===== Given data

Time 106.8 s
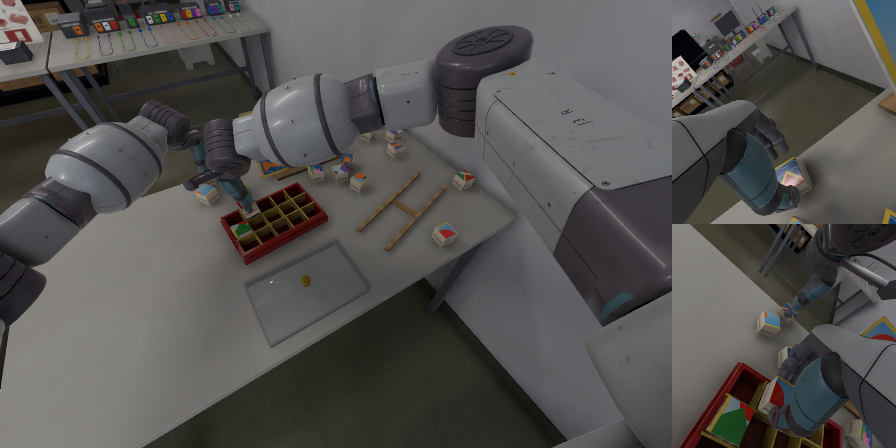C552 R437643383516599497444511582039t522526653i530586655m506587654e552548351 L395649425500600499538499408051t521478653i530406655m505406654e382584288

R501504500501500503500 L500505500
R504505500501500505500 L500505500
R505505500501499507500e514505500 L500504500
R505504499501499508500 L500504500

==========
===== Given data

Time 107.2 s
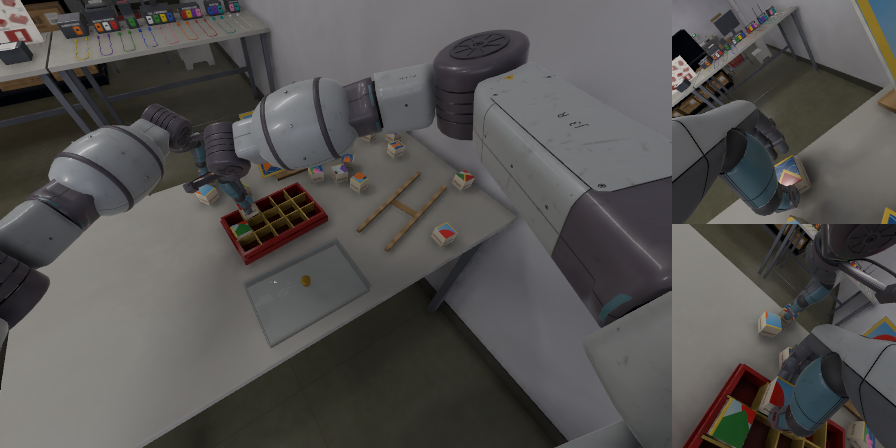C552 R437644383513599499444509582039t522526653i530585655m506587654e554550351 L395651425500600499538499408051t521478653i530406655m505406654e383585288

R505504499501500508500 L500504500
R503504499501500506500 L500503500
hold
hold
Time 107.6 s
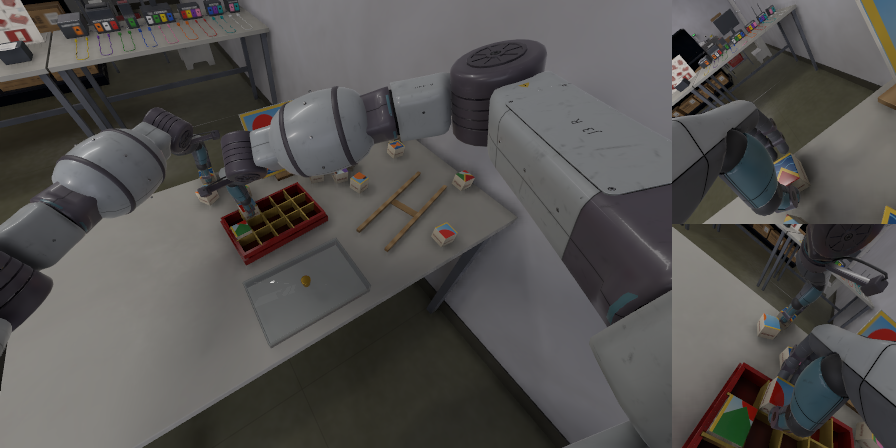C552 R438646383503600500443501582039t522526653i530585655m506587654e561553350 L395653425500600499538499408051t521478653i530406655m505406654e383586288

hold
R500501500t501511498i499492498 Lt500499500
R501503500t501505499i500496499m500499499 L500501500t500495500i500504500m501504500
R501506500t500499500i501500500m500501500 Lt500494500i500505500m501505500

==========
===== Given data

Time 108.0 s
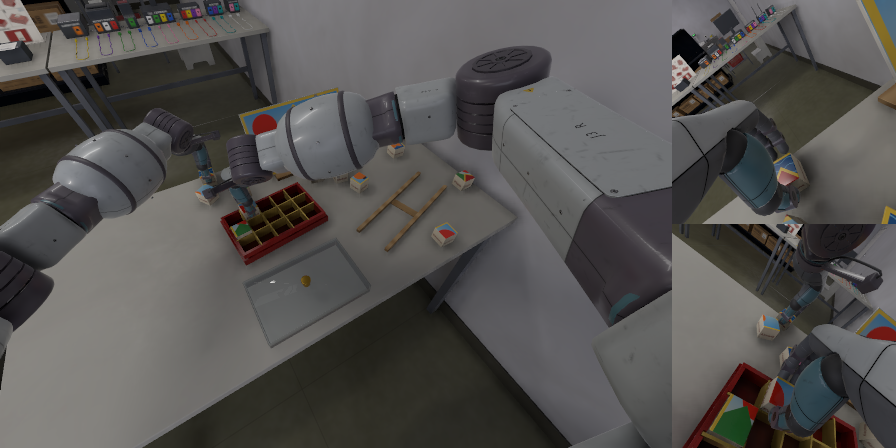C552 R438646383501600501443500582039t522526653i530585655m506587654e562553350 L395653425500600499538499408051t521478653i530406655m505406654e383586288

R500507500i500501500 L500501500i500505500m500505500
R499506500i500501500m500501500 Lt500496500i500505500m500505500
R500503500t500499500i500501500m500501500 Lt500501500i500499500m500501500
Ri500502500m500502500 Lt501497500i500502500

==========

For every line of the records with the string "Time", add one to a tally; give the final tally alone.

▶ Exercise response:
4